В 1922 году том этот «прошел» в печать лишь только острой потребностью живых ещё, — хотя и умиравших уже, — Ленина и шурина его Марка Тимофеевича Елизарова в помянутых и пребывавших в фаворе медиках, написавших статьи предисловия. Специалистах неординарных. Главное же, удостоившихся доверия обитателей Горок (Не Самотёчных!). Прошел вот ещё потому: убийственная для родителей моих легенда причисления главного детища их — «Маньчжурского братства» — к «Предтечам Белого движения» (в начале Гражданской войны упорно распространяемая), не вышла ещё an Mass — за порог Чрезвычайки.
Теперь всё было иначе! Губельман разбрызгивал токсины анафем уже во всеуслышанье. Не по мелочи — в адрес какого–то отдельного непролетарского автора, к тому же загоняемого. И не с подмостков никому не известных «рабочих клубов», в «аудиториях», куда слушать «жидовского мессию» силком сгонялся после трудовых смен люто ненавидящий его фабричный люд. И даже (по–модному) не в заводских цехах посередь смен дорогими рабочему человеку «обеденными» минутами. А по крупному теперь уже! И не разовыми анонимными наскоками на подчинённые и ему, сплошь партийные, редакционные коллегии. Пусть и не зависящие целиком от того, с какой ноги встал сегодня один из её партийных вождей. Но рыком — во всеуслышание — на всю страну с передовиц и редакционных подвалов центральных много миллионно тиражных газет!…
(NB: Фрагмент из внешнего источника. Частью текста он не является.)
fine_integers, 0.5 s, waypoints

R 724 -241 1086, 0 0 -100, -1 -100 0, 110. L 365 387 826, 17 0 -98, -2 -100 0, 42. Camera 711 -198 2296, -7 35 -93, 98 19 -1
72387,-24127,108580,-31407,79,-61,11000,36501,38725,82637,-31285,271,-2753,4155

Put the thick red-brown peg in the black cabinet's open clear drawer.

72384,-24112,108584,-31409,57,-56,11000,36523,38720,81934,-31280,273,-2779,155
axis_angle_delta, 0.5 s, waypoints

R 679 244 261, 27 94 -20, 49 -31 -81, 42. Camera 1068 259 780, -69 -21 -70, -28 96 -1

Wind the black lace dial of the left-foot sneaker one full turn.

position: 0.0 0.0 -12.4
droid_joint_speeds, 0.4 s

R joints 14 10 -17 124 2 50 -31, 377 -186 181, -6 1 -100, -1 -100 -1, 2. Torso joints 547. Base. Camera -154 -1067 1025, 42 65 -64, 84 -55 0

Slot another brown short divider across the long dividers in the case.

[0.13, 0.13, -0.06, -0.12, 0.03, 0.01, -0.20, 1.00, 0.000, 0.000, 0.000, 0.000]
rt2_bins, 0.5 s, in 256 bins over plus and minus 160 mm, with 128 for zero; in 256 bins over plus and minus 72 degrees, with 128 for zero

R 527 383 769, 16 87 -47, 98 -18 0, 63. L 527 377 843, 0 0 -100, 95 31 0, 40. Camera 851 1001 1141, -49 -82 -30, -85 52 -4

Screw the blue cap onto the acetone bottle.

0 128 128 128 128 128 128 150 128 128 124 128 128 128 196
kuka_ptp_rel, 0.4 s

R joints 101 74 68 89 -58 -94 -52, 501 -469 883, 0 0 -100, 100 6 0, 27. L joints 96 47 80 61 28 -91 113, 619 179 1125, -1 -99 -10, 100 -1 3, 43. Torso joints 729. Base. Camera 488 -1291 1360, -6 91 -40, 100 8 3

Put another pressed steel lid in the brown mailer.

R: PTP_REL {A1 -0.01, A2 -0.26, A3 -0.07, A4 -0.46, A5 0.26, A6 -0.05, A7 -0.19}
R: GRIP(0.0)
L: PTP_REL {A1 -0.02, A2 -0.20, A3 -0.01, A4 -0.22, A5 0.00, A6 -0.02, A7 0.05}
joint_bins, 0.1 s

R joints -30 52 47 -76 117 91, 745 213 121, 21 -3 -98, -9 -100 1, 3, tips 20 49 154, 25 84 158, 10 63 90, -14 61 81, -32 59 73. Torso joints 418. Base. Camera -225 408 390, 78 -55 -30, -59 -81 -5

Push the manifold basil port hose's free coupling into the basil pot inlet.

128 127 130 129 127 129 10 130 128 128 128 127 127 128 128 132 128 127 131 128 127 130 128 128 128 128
И всё — вдогон к уже «принимаемым административным мерам»!…
50. Врангель.
…За год до ареста родителей скончался Пётр Николаевич Врангель, один из основателей маминого «Маньчжурского братства». Тотчас гласности предано было («просочась», как теперь говорят) откровение барона с оценкою им места и значения в российской истории благотворительного общества «Маньчжурского братства». Высказал он её в Югославских Сремских Карловицах ещё при подписании им Приказа (№ 35 от 1 сентября 1924 г.) о создании Русского Общевоинского Союза. После краткого вступительного слова начальника штаба генерал–лейтенанта Кусонского, Пётр Николаевич перечислил важнейшие вехи предыстории новорожденного Союза. И напомнил — «…Чтобы никто никогда не забывал: В канун 1909 года, на пике трагического разброда российского общества и преступного уничижения им русской Армии, — усилиями наших боевых товарищей, военными медиками Стаси Фанни Вильнёв ван Менк (Редигер—Шиппер), участниками героической обороны Порт Артура, и цветом полевого офицерства Русско–японской войны, — создано было славное Благотворительное Маньчжурское Братство. Десятилетие консолидировало оно офицерский корпус. Стало Предтечею Нашего Движения. А после народной трагедии 1917 года превратилось в колыбель Белой Армии!».